Most of our research is based on the high resolution/high accuracy bottom-up proteomics data from our mass spectrometers. The MS-Room harbors five Orbitrap™ mass spectrometers including the latest Orbitrap Fusion Lumos ETD Tribrid technology. Our general setup consists of an on-line Ultra High Performance Liquid Chromatography with in-house packed C18 reverse phase columns coupled to the mass spectrometer via nano-Electrospray.
To facilitate the quality control and monitoring of chemical synthesis of small molecules, an Ion-Trap mass spectrometer and access to a MALDI-TOF/TOF mass spectrometer via Bavarian Biomolecular Mass Spectrometry Center BayBioMS are available.
The questions and challenges posed by the comprehensive analysis of complex proteomes require the development and adaption of various biochemical workflows. Depending on the type of sample and the desired type analysis we have a large number of standard workflows established in the laboratory, including but not limited to:
- Affinity matrices for subproteome enrichment
- Enrichment strategies for posttranslational modifications
- Thermal proteome profiling
- Different peptide labeling strategies for quantitation and mutliplexing
- Fractionation strategies on peptide level
A major part of our chemical research efforts are directed towards the design and synthesis of novel protein capturing tools. These tools can be peptides or small molecules that we synthesize and immobilize so as to obtain affinity matrices, able to enrich their targets and hence useable for target/partner deconvolution. We are particularly interested in kinases and epigenetic proteins, for which we also dedicate medicinal chemistry projects. Additionally we are developing click and cleave strategies based on triazene linkers to enrich azide-labelled proteins.
The work can be roughly divided in the following area:
Our IT Infrastructure is tailored to facilitate Mass Spectrometry based proteomics experiments. Raw data collected by individual mass spectrometers are stored on a central file server with larger storage capacity and associated backup systems. Processing along a data pipeline involves e.g. peak processing, protein identification and quantification and is implemented on dedicated hardware including a four-node Mascot cluster and several powerful Windows machines to facilitate data processing with MaxQuant. Computing resources that are not dedicated to such a permanently needed task are made available as virtual machines. Thus, processing power and memory can be balanced and made available where needed. Along the same lines, licensed software is installed on central virtual machines instead of private desktop computers.

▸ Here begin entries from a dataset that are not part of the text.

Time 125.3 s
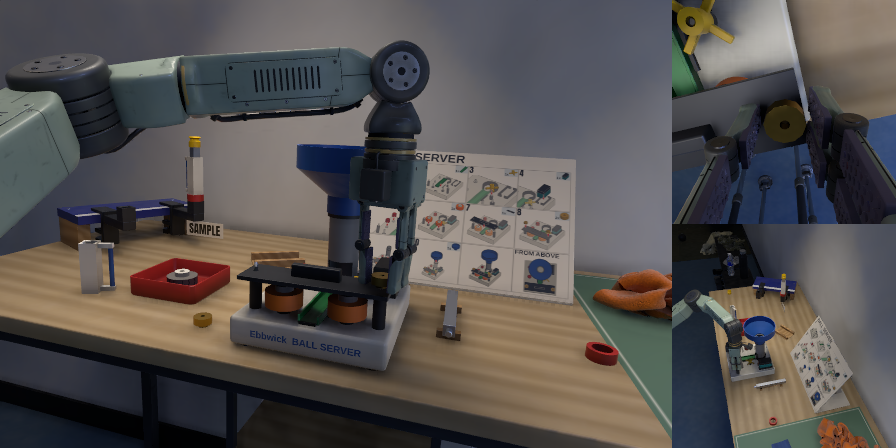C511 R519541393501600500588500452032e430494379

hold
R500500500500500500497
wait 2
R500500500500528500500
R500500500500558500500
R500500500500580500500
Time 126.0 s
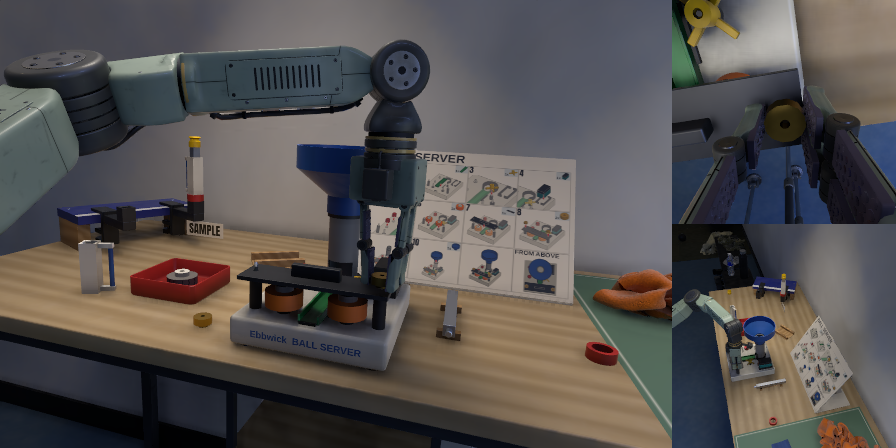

The cell biology unit is focused on the preparation of biological samples under defined conditions for proteomic analyses, the development of functional assays to elucidate compound triggered responses in 2- or 3-dimensional in vitro models and the genetic engineering of mammalian cells to precisely monitor the modulation and/or interference of affected signal transduction pathways. For this purpose, we are essentially employing various cell culture systems (e.g., regular stationary or roller culture, large scale culture using a Braun Biostat B fermenter and on-chip culture providing single cell resolution) and monitoring techniques, e.g. manual (IBIDI) or automated live cell imaging (IncuCyte S3). The cell culture facility is complemented by a molecular biology and a microbiology lab. For the analysis of individual cells within a larger population, a Milo™ Single-Cell Western platform is the newest addition to the cell biology facilities.